Retro Rockets: 9 Outrageous Roadgoing Spaceships

road-going rockets
As the Space Age rocked, rolled and rocketed into pop culture, fantastic one-off wheeled wonders embarked upon a more prosaic mission: launching new products.

Silvercup Rocket

Silvercup Rocket(images via: MST3K Temple and Solar Guard Academy)

The Silvercup Rocket not only set the bar for future traveling promotional rockets, it was built better than most of them as well. Custom crafted in the truck workshops of Detroit-based Gordon Baking Company, the tubular trailer was packed with electronics to impress visitors – an estimated 100,000 of whom checked out the rocket at the 1954 Michigan State Fair and were given miniature loaves of Silvercup Bread (“The Official Bread of All Spacemen”) as souvenirs.
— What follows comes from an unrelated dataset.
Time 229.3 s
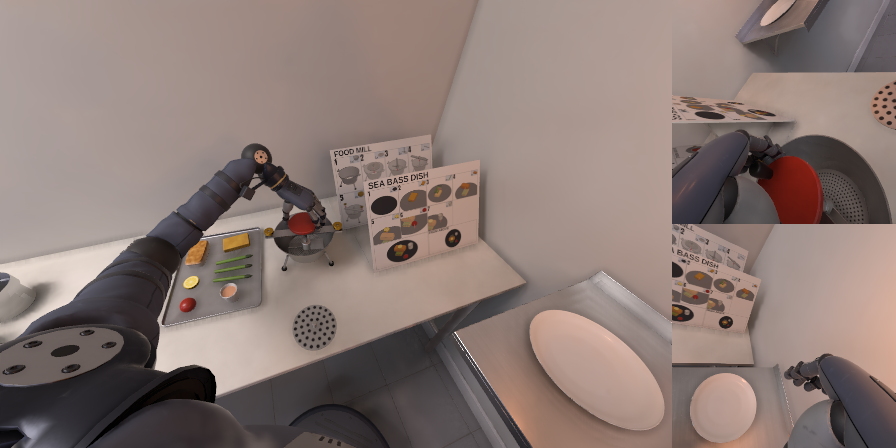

Silvercup Rocket(images via: Alphadrome, DVD Verdict and Amazon.com)

Besides advertising bread, the Silvercup Rocket acted as a finned billboard for the 1954-56 television sci-fi series Rocky Jones, Space Ranger. While the show soon faded from the TV scene, one of its actors (John Banner, above left) found fame a decade later as bumbling Sgt. Schultz on the POW-camp comedy Hogan’s Heroes.

Silvercup Rocket(images via: Jeff Duntemann and MST3K Temple)

As for the Silvercup Rocket, after spending nearly 20 years decaying outdoors in northern Michigan as the partially repainted Space Ship Mars, it was purchased by Greg Ward, senior curator of Air Zoo in Kalamazoo, MI where it’s undergoing a full restoration.

Citroen T55 TeleAvia Promotional Bus

Citroen T55 Telavia bus(images via: Dark Roasted Blend and Voiture-Miniature-Shop)

Built for a subsidiary of the French SUD Aviation company using Citroen’s versatile U55 truck/bus chassis (more on that later), the custom-bodied T55 bus was designed by Philippe Charbonneaux to showcase the FRIGEAVIA/TELEAVIA home appliances brand. Four special T55 buses displaying fin-tastic coachwork by Leffondré were built and driven to places like the Tour de France where they might receive maximum exposure.

The Luer Meat Rocket

Luer Meat Rocket(image via: That Hartford Guy)

The Luer Quality Meat Rocket was built in 1955 and was to Luer Quality Meats of Los Angeles what the Weinermobile was to Oscar Meyer. Luer spared no small expense to have Standard Carriage Works modify the trailer to resemble the Terra IV spaceship from the 1950-55 TV series Space Patrol. The rocket was designed to be suitably spacey inside and out, featuring nifty options such as a large movie screen up front, seats for 24, a vibrating floor to simulate launches, air conditioning, and a bubble machine that provided “exhaust” during appearances at grocery stores and in parades.

Luer Meat Rocket(images via: Roadside Resort and The Prescott Daily Courier)

The Luer Meat Rocket (quiet there, Beavis and Butthead) changed hands a number of times following a long and successful promotion career, and its survival to the present day is largely due to years of outdoor storage in the arid California desert and in Prescott Valley, Arizona. Owned for nearly 20 years by Steve LaVigne (above) who paid a whole $100 for it, the rocket was sold in 2007 to memorabilia collectors John and Peter Kleeman of Litchfield, Connecticut. That’s where the Luer Meat Rocket resides these days, undergoing a full restoration at the Space Age Museum.